2) Locally from your client machine(Your laptop). Here the driver program runs in JVM process created in your machine locally. From here it sends the task to remote hosts and wait for the result from each tasks.
If you set config "spark.deploy.mode = cluster", then your driver will be launched at your worker hosts(ubuntu2 or ubuntu3).
If spark.deploy.mode=driver, which is the default value, then the driver will run on the machine your submit your application.
And finally, you can see your application on web UI: http://driverhost:driver_ui_port, where the driver_ui_port is default 4040, and you can change the port by set config "spark.ui.port"
Spark driver is node that allows application to create SparkContext, sparkcontext is connection to compute resource.
Now driver can run the box it is submitted or it can run on one of node of cluster when using some resource manager like YARN.
Both options of client/cluster has some tradeoff like
Access to CPU/Memory of once of the node on cluster, some time this is good because cluster node will be big in terms memory.
Driver logs are on cluster node vs local box from where job was submitted.
You should have history server for cluster mode other wise driver side logs are lost.
Some time it is hard to install dependency(i.e some native dependency) executor and running spark application in client mode comes to rescue.
If you want to read more on Spark Job anatomy then http://ashkrit.blogspot.com/2018/09/anatomy-of-apache-spark-job.html post could be useful
Spark applications run as independent sets of processes on a cluster, coordinated by the SparkContext object in your main program (called the driver program).

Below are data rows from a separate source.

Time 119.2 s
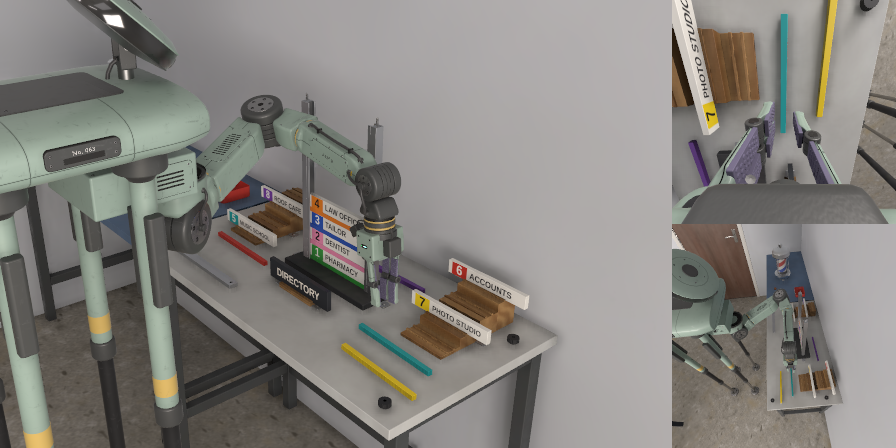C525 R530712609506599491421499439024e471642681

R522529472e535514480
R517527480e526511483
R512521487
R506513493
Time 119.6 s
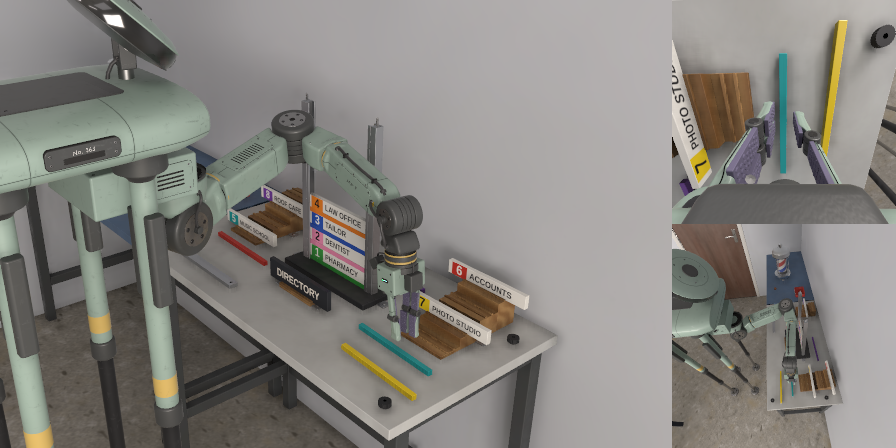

Specifically, to run on a cluster, the SparkContext can connect to several types of cluster managers (either Spark’s own standalone cluster manager, Mesos or YARN), which allocate resources across applications. Once connected, Spark acquires executors on nodes in the cluster, which are processes that run computations and store data for your application. Next, it sends your application code (defined by JAR or Python files passed to SparkContext) to the executors. Finally, SparkContext sends tasks to the executors to run.
Spark cluster components
There are several useful things to note about this architecture:
Each application gets its own executor processes, which stay up for the duration of the whole application and run tasks in multiple threads. This has the benefit of isolating applications from each other, on both the scheduling side (each driver schedules its own tasks) and executor side (tasks from different applications run in different JVMs). However, it also means that data cannot be shared across different Spark applications (instances of SparkContext) without writing it to an external storage system.

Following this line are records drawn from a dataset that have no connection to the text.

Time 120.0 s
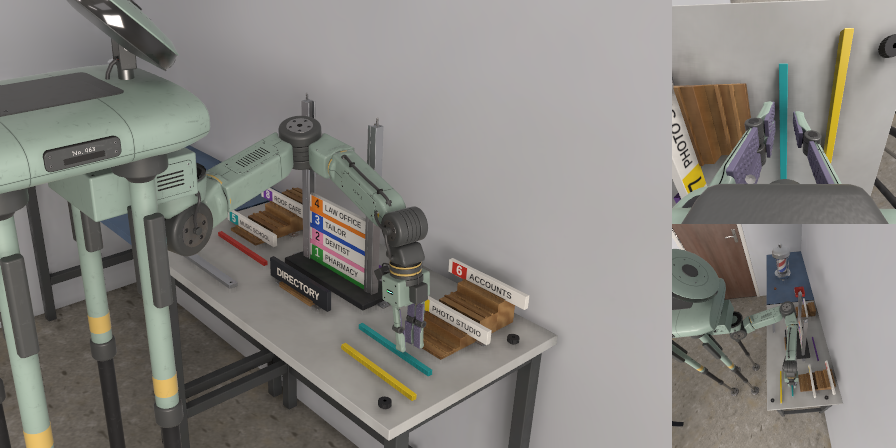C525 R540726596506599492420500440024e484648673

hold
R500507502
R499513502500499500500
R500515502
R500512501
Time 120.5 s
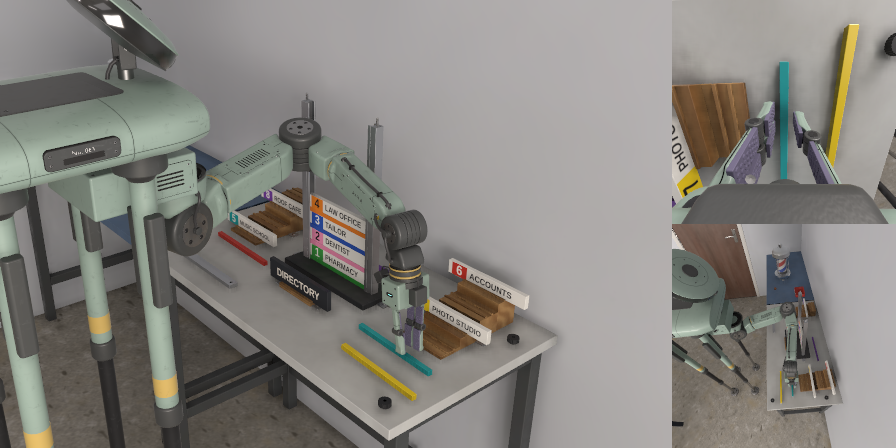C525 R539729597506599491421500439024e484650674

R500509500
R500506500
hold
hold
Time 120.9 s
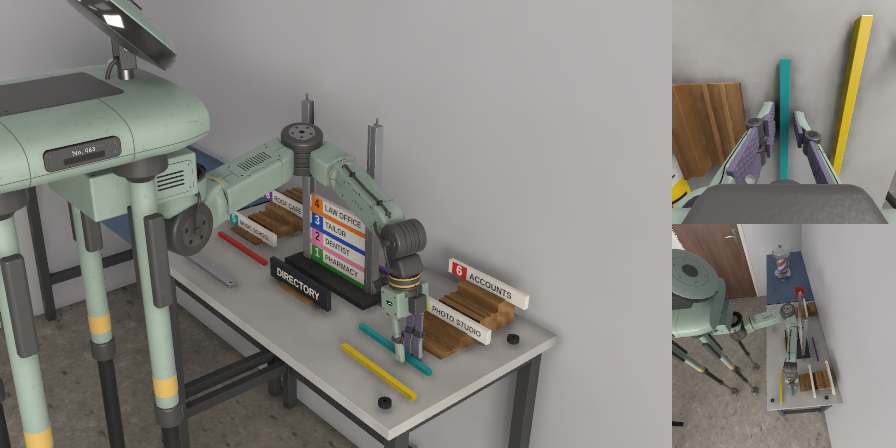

Spark is agnostic to the underlying cluster manager. As long as it can acquire executor processes, and these communicate with each other, it is relatively easy to run it even on a cluster manager that also supports other applications (e.g. Mesos/YARN).
The driver program must listen for and accept incoming connections from its executors throughout its lifetime (e.g., see spark.driver.port in the network config section). As such, the driver program must be network addressable from the worker nodes.
Because the driver schedules tasks on the cluster, it should be run close to the worker nodes, preferably on the same local area network. If you’d like to send requests to the cluster remotely, it’s better to open an RPC to the driver and have it submit operations from nearby than to run a driver far away from the worker nodes.